Structural Insights Into Galectin-3 Recognition of a Selenoglycomimetic.

Abstract

Chimera-type galectin-3 (Gal-3) is a β-galactoside-binding protein containing a single conserved carbohydrate-recognition domain, crucial in fibrosis and carcinogenesis. Selenium-based Gal-3 inhibitors have emerged as promising therapeutic agents, particularly for treating neoplastic diseases. Among them, a seleno-digalactoside (SeDG) substituted with a benzyl group at position 3 of both saccharide residues (benzyl 3,3'-seleno-digalactoside, SeDG-Bn), attracted considerable attention for its selectivity and potent inhibitory efficacy against Gal-3. NMR spectroscopy and molecular dynamics simulations were combined to investigate the binding of SeDG-Bn to Gal-3 at the molecular level. This approach revealed the recognized epitope, the binding mode within Gal-3 binding pocket and enabled the generation of a 3D model of the complex.
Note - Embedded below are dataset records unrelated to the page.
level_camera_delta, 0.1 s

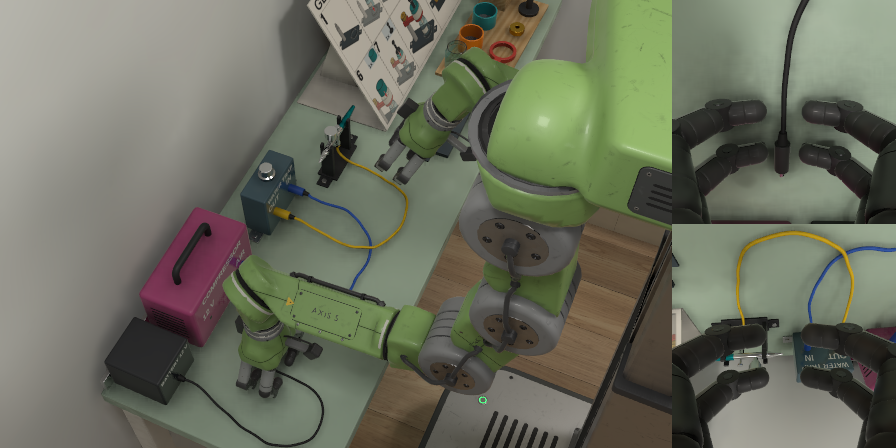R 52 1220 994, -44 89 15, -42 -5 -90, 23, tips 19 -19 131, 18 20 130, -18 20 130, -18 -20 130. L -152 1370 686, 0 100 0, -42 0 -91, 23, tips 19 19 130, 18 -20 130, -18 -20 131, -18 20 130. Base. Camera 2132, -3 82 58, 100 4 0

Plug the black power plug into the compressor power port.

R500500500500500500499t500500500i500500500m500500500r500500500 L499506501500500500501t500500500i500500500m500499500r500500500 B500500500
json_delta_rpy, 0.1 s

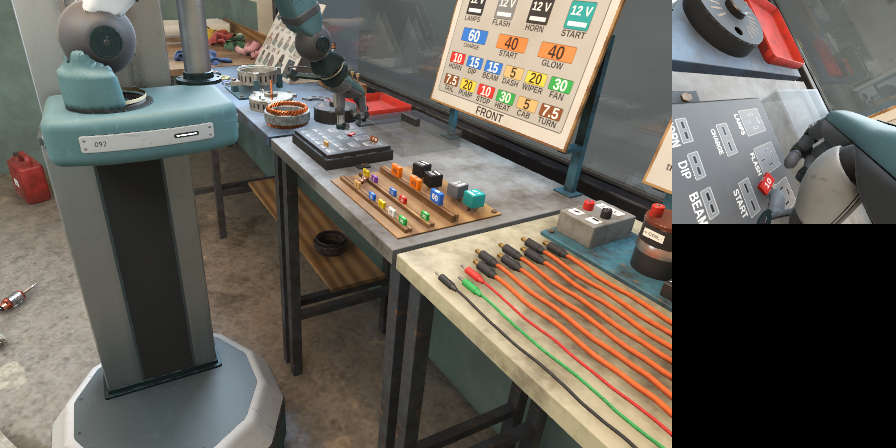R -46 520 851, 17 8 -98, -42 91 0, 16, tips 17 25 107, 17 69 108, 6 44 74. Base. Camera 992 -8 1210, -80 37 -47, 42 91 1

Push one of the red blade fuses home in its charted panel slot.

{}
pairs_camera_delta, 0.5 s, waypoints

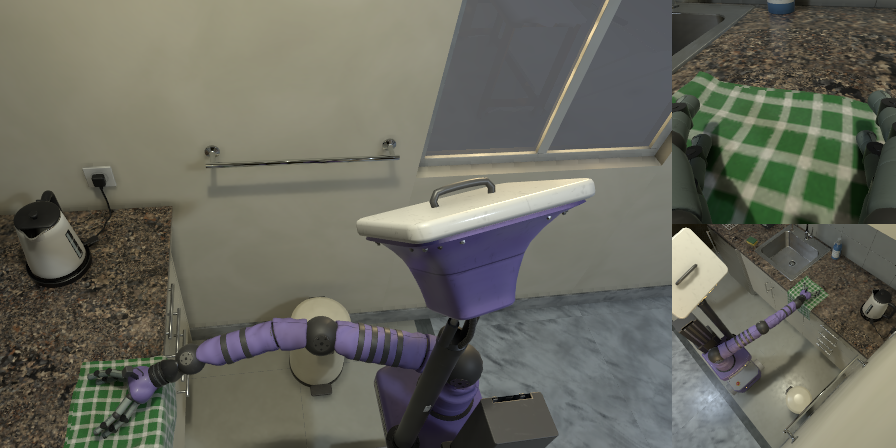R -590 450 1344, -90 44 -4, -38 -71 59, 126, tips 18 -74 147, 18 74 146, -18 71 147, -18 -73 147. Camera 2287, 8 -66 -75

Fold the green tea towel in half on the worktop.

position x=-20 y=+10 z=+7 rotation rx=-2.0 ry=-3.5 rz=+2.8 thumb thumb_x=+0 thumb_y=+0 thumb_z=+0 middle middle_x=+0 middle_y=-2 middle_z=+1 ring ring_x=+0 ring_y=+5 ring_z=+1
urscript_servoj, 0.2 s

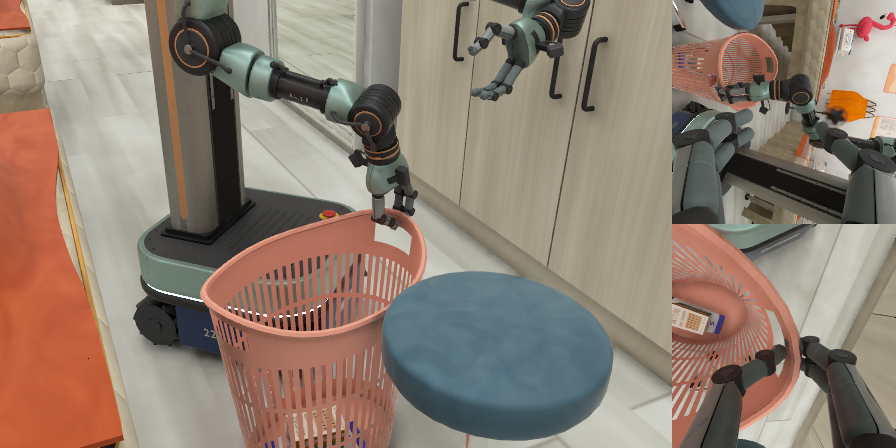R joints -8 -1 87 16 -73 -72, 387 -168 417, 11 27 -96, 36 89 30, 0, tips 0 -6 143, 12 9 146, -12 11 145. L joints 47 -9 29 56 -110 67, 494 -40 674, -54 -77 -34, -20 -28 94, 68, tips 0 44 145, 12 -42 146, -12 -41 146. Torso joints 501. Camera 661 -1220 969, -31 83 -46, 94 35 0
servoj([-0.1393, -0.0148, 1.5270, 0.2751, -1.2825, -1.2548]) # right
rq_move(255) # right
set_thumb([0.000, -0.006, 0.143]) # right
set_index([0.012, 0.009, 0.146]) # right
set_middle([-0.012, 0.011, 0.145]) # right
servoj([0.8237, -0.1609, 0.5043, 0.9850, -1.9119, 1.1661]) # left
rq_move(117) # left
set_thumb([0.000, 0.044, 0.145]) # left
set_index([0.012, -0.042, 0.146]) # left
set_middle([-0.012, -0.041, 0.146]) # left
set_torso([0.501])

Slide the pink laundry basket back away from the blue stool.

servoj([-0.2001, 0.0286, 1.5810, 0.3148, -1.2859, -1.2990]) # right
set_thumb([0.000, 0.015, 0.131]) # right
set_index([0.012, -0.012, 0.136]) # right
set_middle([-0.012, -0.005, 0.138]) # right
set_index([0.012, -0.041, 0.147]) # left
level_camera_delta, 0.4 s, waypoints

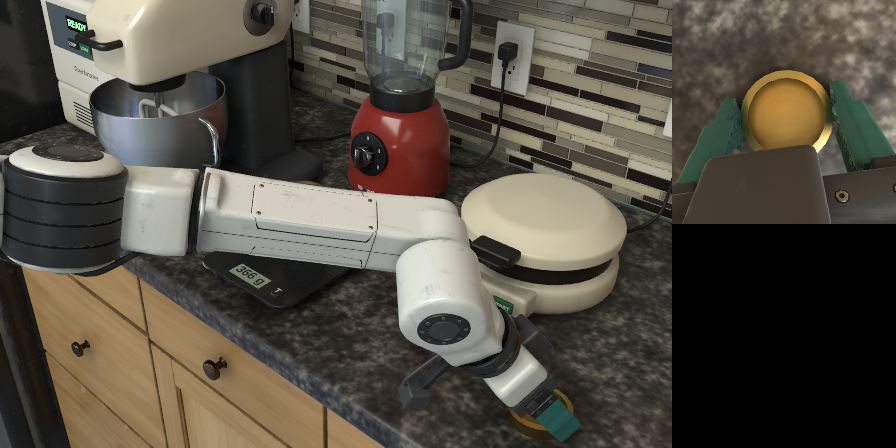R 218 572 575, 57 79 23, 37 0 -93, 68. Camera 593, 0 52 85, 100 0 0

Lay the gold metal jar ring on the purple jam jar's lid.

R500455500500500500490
Our findings show that the presence of a single benzyl group establishes hydrophobic contacts with amino acids in Gal-3 β-sheets S2 and S3, crucially enhancing the binding affinity compared to unmodified SeDG. The digalactose backbone orientation in Gal-3 binding site is partially modified by the benzyl group with respect to complexes with lactosamine and SeDG. These results provide valuable insights into the design of more potent and selective inhibitors for Gal-3, potentially contributing to new therapeutic strategies for conditions such as cancer and fibrosis.